If the BIOS allows the memory scrubbing rate to be configured, we recommend leaving it at the manufacturer’s default setting.

From “Host Power Management in VMware vSphere 5”:

Power Management BIOS Settings VMware ESXi™ includes a full range of host power management capabilities in the software. These can save power when an ESXi host is not fully utilized. You should configure your BIOS settings to allow ESXi the most flexibility in using the power management features offered by your hardware and then make your power management choices within ESXi. The following are a few important points to keep in mind:

Some systems have Processor Clocking Control (PCC) technology, which enables ESXi 5.0 to manage power on the host system indirectly, in cooperation with the BIOS. This setting is usually located under the Advanced Power Management options in the BIOS of supported HP systems and is usually called Collaborative Power Control. It is enabled by default. With this technology, ESXi does not manage P-states directly. It instead cooperates with the BIOS to determine the processor clock rate.

Alternatively, by setting power management in the BIOS to OS control mode or the equivalent, you can enable ESXi to control CPU power-saving features directly. For example, on an HP ProLiant DL785 G6 AMD system, go to System OptionsPower Regulator for ProLiant and then select OS Control Mode. On a Dell PowerEdge R710 Intel system, go to the Power Management option and set the Power Management suboption to OS Control. Even if you don’t intend to use these power-saving features, ESXi provides a convenient way to manage them.

C1E is a hardware-managed state: ESXi puts the CPU into the C1 state. The CPU hardware can determine, based on its own criteria, to deepen the state to C1E. Availability of the C1E halt state typically provides a reduction in power consumption, with little or no impact on performance. When Turbo Boost is enabled, the availability of C1E can sometimes even increase the performance of certain single-threaded workloads. Therefore, you should enable C1E in the BIOS. However, for a very few multithreaded workloads that are highly sensitive to I/O latency, C1E can reduce performance. In these cases, you might obtain better performance by disabling C1E in the BIOS, if that option is available.
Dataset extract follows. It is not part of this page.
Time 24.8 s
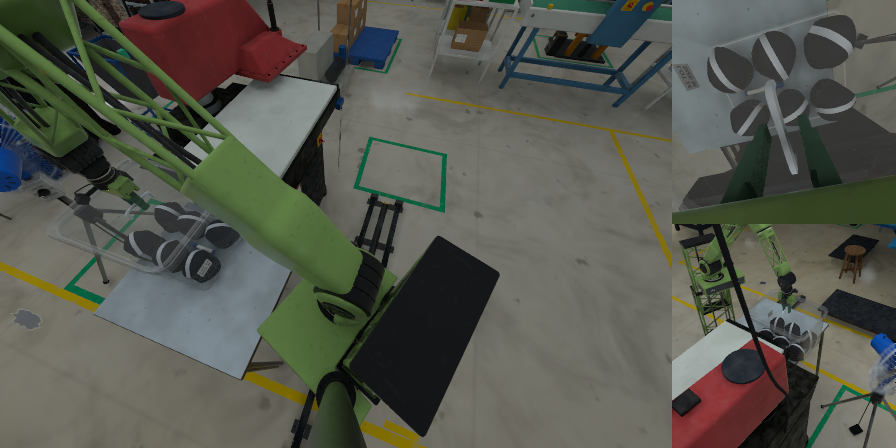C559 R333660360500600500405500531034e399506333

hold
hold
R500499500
C-states deeper than C1/C1E (that is, C3 and C6) are managed by software and enable further power savings, but with an increased chance of performance impact. However, you should enable all C-states in the BIOS and then use vSphere host power management to control their use.

Identify appropriate driver revisions required for optimal ESXi host performance

Check out the VMware 2030818 for recommended drivers and firmware for different vSphere versions.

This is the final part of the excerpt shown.